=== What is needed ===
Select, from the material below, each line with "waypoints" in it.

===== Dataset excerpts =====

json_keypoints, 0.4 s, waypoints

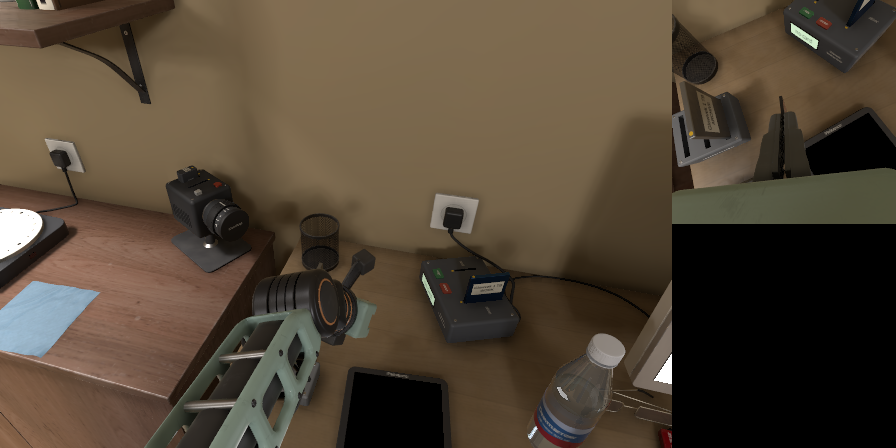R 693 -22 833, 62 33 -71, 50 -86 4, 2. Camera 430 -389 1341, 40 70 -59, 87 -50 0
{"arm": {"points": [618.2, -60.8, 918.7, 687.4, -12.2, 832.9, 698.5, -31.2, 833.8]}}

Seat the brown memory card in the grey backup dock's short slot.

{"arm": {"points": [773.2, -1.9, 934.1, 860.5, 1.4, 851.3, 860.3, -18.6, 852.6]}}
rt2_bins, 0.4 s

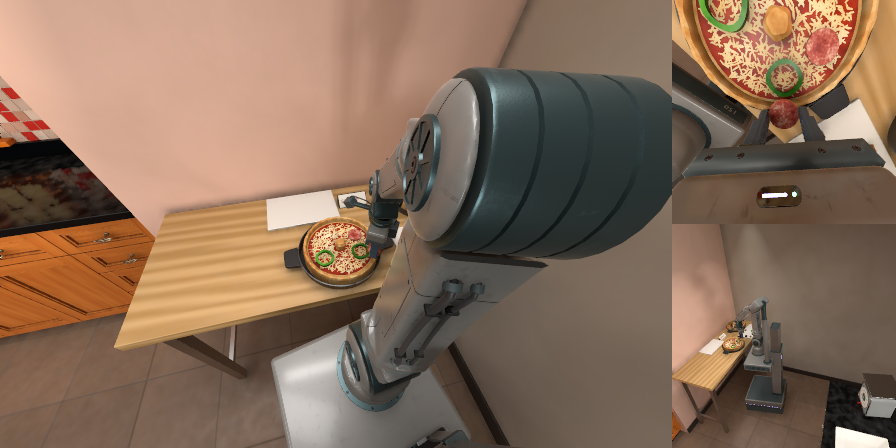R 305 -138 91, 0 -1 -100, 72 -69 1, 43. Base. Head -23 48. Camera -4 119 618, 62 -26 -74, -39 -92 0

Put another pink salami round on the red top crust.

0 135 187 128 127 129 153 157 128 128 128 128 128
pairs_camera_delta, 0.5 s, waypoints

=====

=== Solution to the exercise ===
json_keypoints, 0.4 s, waypoints
pairs_camera_delta, 0.5 s, waypoints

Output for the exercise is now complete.